Эсагилкиниуббиб ушам своим не поверил и головою тряхнул, чтоб прогнать наважденье.
— Ты… грязь под ногами! Мутная лужа! Все прегрешенья и скверны твои мне известны, подстилка для воинов храбрых! Что бережешь, какую ты честь охраняешь? Известная славой своем, перечисли, с кем ты блудила, если хотя б половину упомнишь! В кои-то веки боги тебе снисхожденье и очищенье даруют, а ты ерепенишься, девка? Не пойдешь — тебе колодки для рук и колодки на шею наденут, одежды с тебя совлекут, изольют в твое лоно кипящей смолы — и земля содрогнется от воплей твоих покаянных, да будет уж поздно!

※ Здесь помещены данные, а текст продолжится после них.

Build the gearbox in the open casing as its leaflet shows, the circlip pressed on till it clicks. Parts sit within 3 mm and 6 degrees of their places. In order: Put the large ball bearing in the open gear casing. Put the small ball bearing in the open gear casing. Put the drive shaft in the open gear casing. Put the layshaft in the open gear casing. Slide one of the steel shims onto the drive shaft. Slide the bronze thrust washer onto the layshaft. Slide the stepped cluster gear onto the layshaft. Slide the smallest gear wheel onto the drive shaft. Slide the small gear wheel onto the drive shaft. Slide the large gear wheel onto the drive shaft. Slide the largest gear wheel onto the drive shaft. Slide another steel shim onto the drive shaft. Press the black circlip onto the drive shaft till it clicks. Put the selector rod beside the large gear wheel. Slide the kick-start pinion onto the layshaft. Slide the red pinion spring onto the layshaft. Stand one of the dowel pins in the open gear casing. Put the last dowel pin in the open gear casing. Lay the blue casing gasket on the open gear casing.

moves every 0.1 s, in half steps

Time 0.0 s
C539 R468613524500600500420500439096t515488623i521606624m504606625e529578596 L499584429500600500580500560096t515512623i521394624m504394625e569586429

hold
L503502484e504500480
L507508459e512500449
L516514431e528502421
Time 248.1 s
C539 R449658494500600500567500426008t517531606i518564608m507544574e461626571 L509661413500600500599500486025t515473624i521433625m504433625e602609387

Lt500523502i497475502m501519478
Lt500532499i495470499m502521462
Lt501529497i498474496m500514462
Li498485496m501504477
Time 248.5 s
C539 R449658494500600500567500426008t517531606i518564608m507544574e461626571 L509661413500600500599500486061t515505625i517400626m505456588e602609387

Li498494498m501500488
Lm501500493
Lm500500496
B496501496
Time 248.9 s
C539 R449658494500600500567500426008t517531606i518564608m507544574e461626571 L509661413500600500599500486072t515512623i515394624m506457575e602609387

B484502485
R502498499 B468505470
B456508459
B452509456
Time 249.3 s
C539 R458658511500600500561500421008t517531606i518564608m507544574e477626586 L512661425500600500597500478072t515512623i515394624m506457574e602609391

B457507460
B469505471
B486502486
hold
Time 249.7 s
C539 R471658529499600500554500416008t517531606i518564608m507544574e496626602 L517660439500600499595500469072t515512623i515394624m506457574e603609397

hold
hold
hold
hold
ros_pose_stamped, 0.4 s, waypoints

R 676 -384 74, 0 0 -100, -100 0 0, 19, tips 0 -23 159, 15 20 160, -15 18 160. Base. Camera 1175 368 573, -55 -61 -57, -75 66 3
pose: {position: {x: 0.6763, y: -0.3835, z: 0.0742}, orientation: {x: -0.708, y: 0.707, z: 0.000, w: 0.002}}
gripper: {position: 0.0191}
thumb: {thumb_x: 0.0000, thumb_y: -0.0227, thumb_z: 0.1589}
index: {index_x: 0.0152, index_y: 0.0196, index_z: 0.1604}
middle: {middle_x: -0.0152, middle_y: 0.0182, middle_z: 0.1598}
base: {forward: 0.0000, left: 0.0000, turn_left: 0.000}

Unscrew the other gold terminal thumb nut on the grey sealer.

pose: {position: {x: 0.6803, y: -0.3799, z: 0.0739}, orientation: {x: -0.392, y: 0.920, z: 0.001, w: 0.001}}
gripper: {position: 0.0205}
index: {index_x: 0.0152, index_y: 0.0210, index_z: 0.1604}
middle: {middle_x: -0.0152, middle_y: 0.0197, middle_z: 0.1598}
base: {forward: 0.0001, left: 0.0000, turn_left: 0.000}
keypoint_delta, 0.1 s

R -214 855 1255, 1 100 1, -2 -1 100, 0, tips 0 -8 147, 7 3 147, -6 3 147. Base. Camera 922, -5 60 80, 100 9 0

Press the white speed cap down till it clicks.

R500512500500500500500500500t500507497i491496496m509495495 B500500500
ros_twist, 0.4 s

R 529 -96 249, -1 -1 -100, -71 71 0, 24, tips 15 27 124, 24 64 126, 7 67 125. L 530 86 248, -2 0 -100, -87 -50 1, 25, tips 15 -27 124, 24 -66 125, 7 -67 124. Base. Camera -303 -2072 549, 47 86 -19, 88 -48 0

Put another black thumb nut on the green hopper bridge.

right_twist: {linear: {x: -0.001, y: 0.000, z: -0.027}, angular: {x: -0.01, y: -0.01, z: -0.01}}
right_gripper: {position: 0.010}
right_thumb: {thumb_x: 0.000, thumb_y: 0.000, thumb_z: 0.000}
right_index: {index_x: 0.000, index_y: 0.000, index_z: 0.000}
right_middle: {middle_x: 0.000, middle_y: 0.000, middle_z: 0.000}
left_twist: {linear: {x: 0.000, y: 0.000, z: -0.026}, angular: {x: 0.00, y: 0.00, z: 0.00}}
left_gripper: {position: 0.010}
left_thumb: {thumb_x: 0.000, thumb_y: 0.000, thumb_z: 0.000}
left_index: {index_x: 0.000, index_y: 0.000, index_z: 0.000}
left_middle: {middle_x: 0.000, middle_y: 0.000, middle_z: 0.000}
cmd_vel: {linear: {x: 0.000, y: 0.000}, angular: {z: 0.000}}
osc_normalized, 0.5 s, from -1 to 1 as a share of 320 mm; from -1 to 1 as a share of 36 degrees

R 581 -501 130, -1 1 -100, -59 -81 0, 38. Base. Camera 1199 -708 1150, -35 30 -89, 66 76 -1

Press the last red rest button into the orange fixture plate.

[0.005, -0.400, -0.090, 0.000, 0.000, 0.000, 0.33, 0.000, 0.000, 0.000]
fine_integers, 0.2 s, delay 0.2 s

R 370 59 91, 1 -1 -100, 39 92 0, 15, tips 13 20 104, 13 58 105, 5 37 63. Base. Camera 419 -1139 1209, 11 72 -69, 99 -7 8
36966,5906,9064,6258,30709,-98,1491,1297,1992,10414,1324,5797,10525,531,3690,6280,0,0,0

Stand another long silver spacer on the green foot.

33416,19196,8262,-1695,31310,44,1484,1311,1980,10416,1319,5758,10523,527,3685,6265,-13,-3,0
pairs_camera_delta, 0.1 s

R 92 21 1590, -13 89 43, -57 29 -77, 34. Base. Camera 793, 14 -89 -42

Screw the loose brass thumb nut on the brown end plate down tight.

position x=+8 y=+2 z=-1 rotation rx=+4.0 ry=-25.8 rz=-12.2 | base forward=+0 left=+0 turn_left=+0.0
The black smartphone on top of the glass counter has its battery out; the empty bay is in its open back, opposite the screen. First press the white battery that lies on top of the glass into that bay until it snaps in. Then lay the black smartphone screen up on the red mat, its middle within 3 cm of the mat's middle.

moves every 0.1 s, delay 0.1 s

Нирбия даже зажмурила очи, а потом расцарапала косы ногтями, словно острой гребенкой, и завизжала пронзительней в тысячу раз:
— О злой демон Лабасу! Колючка ты в водах вонючих и мутных! Я плюю на тебя — пусть сейчас же слюна ядовитою станет, пусть прожжет, уязвит и ужалит тебя, как змея, чтоб не сыскал лекарства ни на земле, ни в подземном ты мире!
Храбр был Эсагилкиниуббиб, но прикрыл он руками лицо, от магии слов и яда плевков защищаясь. На помощь ему подступили, однако, священные шлюхи — Банат-Инин, Геменлила, Белилита, Асат-Дигла, открыли розы-уста:
— Ах ты, сандалия, жмущая ногу! Коль не исполнишь желания Южного Ветра, пусть никогда не устроишь ты дома на радость! Пусть извергает на грудь тебе пьяный прокисшее пиво из брюха! Пусть не одарят за ласку твою, а отымут последние бусы, и платье порвут от груди до подола! Пусть не в постели, а под заборами и у порогов, и на перекрестках дорог тебя всякий прохожий валяет!
Нирбия рот раздирает в рыданьях, тело царапает, рубище рвет, задыхаясь от злобы и страха:
— Нет! Не хочу, не хочу, не пойду!
Уртасаран, позабыв о величье и сане, приблизился к девке, светлую, царскую руку ей возложил на жесткие кудлы:
— Любодеица, землю мою ты спаси от погибели страшной! В память велю изваять я кумир твой, каких не бывало от века. В полный рост будешь явлена ты на подножье из камня. Власы из лазури и алебастровый лик, из золота тело будут воспеты в сказаньях и песнях!